The methane drainage in liquid-saturated coal is directly related to the multiphase flow in complex geological structures. In this study, the pore-fracture dynamic evolution induced by in-situ stress and the corresponding gas-liquid migration and morphology characteristics were investigated by a self-developed online LF-NMR triaxial stress system. The dynamic variation, obvious change, and slight response were occurred at the migration pore (MP>3ms), percolation pore (0.3ms < PP < 3ms), and adsorption pore (AP<0.3ms) with the increased stress, and development of gas channel was contributed by MP (15%–20%), AP (5%–10%), and PP(0–5%) responding to the gas flooding. The pore-fracture successively experienced compression, dilation, expansion, and coalescence, and PP and MP dominated the fracture initialization and connection.

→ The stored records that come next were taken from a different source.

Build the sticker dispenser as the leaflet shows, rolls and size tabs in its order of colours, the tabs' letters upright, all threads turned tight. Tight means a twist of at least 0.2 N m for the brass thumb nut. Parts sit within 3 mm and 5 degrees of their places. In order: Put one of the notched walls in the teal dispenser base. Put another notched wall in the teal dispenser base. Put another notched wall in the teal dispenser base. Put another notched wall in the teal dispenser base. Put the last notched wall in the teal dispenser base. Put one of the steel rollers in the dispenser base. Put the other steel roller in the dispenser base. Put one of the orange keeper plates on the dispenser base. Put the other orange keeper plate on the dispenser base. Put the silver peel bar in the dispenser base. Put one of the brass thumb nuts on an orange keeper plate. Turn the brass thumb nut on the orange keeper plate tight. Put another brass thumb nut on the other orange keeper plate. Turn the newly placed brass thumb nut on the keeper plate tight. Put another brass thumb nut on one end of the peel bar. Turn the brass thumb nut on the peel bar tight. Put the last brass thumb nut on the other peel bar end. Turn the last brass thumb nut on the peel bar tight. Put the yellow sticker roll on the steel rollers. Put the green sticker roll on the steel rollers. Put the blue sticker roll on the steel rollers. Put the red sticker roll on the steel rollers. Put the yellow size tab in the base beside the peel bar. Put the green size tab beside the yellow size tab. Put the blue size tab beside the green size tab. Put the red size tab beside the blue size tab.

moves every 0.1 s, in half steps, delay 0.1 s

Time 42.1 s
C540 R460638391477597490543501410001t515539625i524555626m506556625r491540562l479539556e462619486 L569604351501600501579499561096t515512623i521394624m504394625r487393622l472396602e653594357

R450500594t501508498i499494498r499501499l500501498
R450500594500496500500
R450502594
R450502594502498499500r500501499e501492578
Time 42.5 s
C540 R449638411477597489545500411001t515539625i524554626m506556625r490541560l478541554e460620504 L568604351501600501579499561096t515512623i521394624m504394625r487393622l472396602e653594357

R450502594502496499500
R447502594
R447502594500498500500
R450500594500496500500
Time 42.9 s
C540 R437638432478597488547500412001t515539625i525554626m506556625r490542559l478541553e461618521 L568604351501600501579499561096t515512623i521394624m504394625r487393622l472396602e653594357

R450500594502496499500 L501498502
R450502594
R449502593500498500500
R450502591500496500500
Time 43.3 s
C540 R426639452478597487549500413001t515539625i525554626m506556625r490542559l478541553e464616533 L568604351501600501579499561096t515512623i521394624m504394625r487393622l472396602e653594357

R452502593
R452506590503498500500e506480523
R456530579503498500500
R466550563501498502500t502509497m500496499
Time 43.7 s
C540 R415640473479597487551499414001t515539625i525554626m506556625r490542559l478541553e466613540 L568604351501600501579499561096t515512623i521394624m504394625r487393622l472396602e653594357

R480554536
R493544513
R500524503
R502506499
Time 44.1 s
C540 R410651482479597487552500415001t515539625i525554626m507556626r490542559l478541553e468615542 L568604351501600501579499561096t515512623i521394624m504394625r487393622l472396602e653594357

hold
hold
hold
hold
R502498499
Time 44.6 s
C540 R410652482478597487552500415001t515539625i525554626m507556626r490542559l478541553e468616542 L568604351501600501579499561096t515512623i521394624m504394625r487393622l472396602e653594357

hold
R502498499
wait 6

The permeability is negatively correlated with the fractal dimension of the pore-fracture structure and is exponentially related to the porosity and MP porosity. The longitudinal shear fracture is beneficial for the gas-liquid migration, and the horizontal tension crack connects the scattered pore and branch fracture. The gas channel was influenced by the liquid capillary pressure and gas jiamin effect in poor pore-fracture and mainly influenced by the gas slippage effect, immiscible behavior, and fracture surface tension force in mature pore-fracture. The optimal gas channel occurred at the crack-propagation period, which was located at around 70% peak strength with 1.5md permeability, high liquid relative permeability and lower gas relative permeability. The findings provide significant insight into methane extraction.